Fig. 1: We consider the problem of learning closed-loop policies for the combined task of reaching, grasping and lifting objects. The policies map images captured by a wrist-mounted depth camera to end effector motion and gripper opening and closing actions. We compare different approaches to improve the efficiency of training and performance of the final controllers, including reward function shaping, designing a curriculum of tasks with increasing difficulty, as well as using a partially scripted policy to provide a warm start for the full problem. Policies are trained in simulation and evaluated on a set of unseen objects, both in simulation and real-world experiments.

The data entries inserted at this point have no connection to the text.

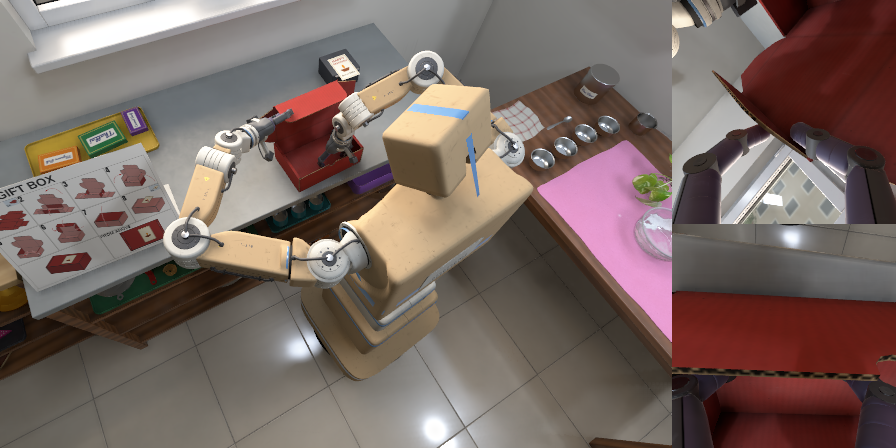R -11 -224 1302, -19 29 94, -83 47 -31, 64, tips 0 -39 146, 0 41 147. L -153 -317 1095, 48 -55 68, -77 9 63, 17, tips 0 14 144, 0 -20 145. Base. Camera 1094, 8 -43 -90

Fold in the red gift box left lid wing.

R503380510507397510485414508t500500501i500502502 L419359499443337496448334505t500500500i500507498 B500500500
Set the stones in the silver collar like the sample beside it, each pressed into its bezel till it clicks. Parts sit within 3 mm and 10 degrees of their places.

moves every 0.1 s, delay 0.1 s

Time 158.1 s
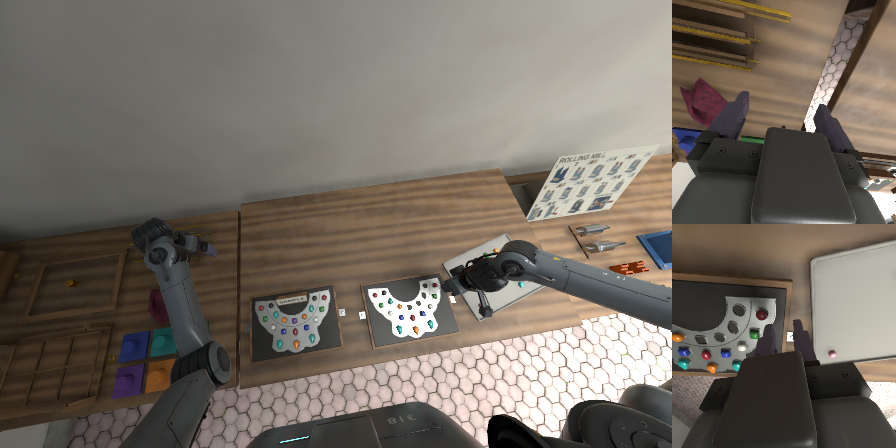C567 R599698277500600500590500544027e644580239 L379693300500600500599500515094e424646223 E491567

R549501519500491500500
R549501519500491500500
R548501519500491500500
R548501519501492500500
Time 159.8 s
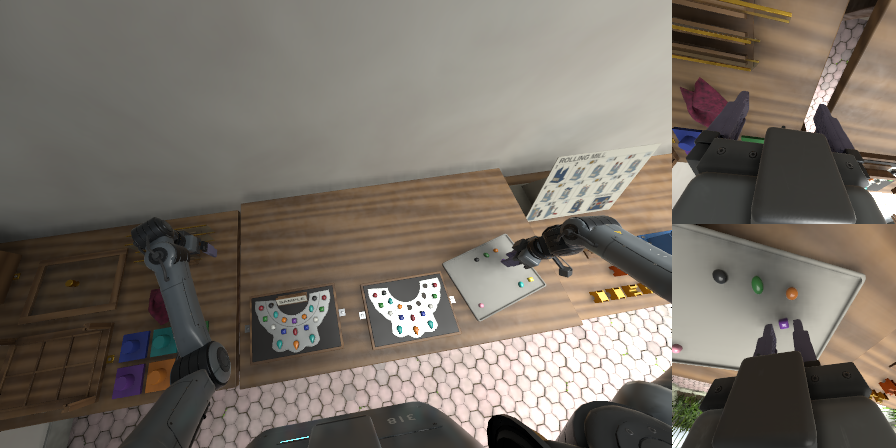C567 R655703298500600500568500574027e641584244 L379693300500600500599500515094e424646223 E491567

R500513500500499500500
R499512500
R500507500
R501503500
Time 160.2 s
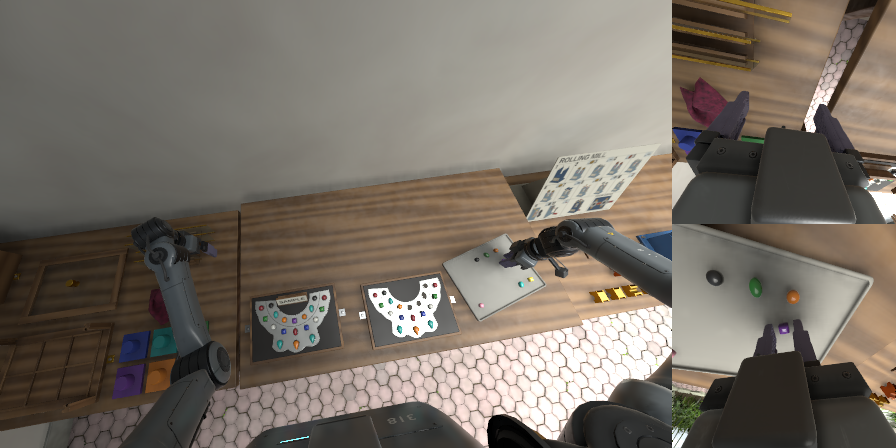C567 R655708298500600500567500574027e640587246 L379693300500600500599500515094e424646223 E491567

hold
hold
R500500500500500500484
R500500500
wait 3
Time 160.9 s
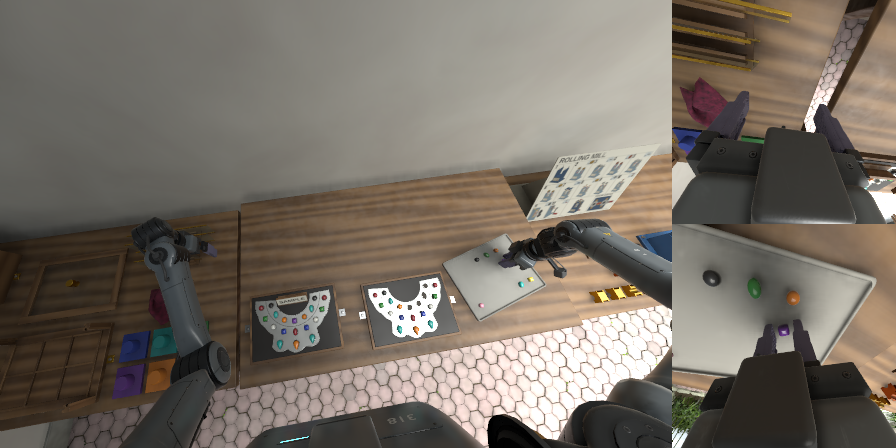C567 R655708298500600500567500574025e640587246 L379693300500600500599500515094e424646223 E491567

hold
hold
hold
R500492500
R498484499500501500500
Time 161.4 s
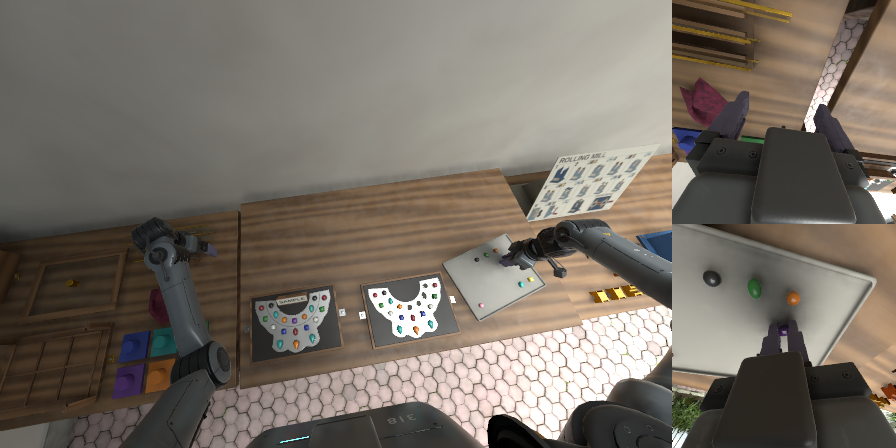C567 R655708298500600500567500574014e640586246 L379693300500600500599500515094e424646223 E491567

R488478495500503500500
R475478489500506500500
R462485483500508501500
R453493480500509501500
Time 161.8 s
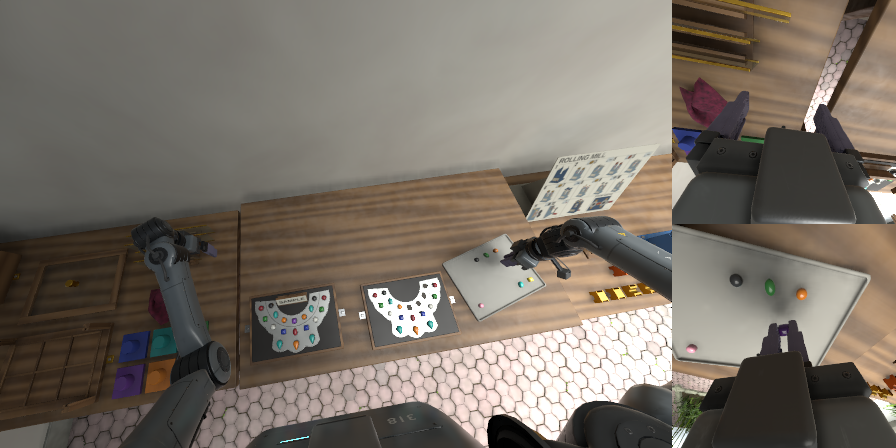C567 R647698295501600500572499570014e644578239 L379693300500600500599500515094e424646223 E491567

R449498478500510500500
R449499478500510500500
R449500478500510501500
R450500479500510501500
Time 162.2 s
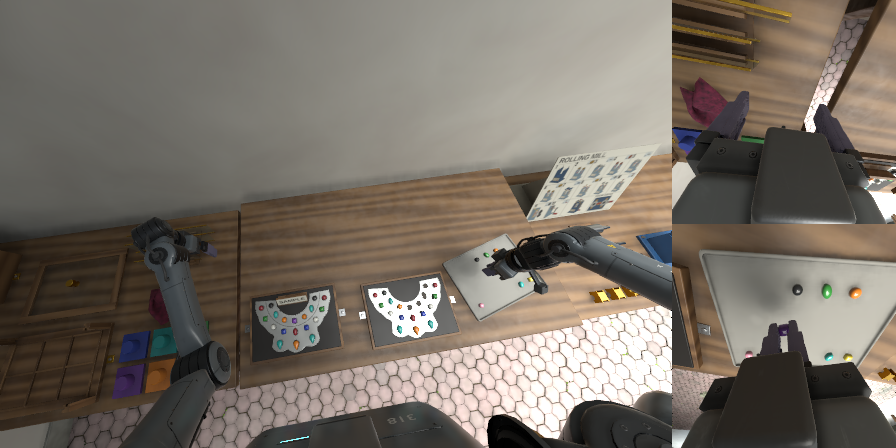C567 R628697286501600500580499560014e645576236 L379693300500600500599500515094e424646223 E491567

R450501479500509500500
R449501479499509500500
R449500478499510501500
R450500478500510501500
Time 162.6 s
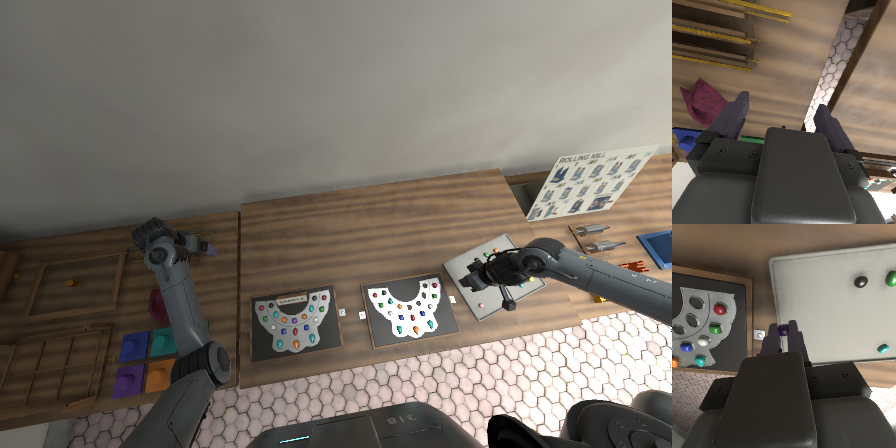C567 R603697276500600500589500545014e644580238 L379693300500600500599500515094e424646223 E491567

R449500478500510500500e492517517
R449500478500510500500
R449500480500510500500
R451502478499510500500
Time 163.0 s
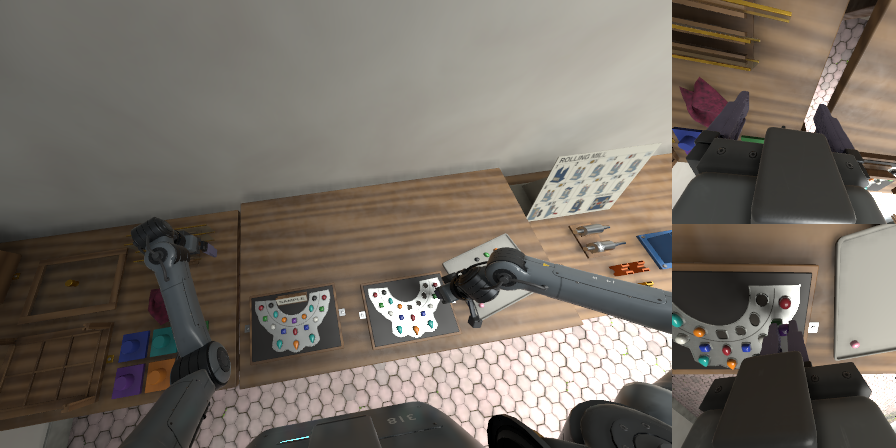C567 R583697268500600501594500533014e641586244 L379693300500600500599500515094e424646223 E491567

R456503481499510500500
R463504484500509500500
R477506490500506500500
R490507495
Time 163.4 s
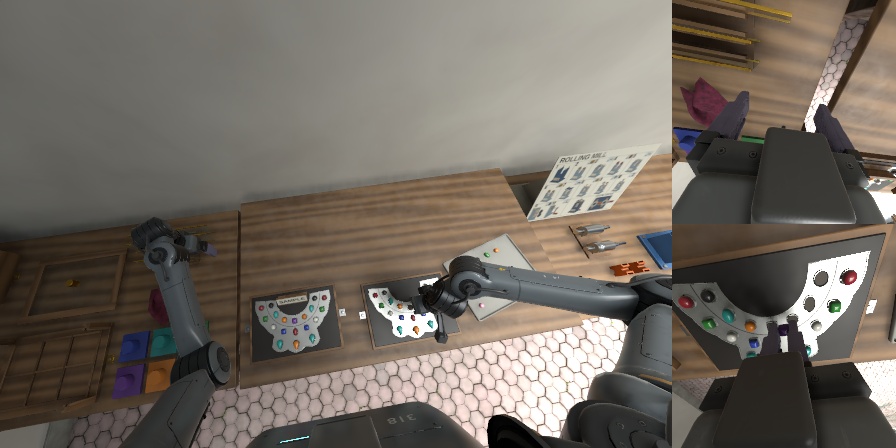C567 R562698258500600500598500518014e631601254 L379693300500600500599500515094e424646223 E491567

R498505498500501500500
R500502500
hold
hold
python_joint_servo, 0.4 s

In this work, we explore rl approaches to train agents that interact with their environment in a fully closed-loop manner in order to maximize future reward. We learn policies for the full task of reaching, grasping and lifting, which map depth images captured from a wrist-mounted camera to end effector displacements and gripper actions of a robotic arm, without relying on heuristics for the grasp decision. We explore different mechanisms to reduce training costs. First, we separate perception and control by learning a compressed image representation using the latent space of an autoencoder. Second, following the methodology of curriculum learning [1], we guide the training of our models by progressively increasing the workspace with the agent’s performance and compare this method against reward function shaping and using a heuristic to bootstrap the full problem. Finally, the entire training is performed in simulation and we report the required adjustments and findings from transferring policies to a real platform. In summary, the contributions of this paper are:

  • A closed-loop end-to-end formulation for the combined task of reaching, grasping and lifting different objects.

  • A case study of applying curriculum learning to guide training on this challenging task, including a comparison to alternative approaches.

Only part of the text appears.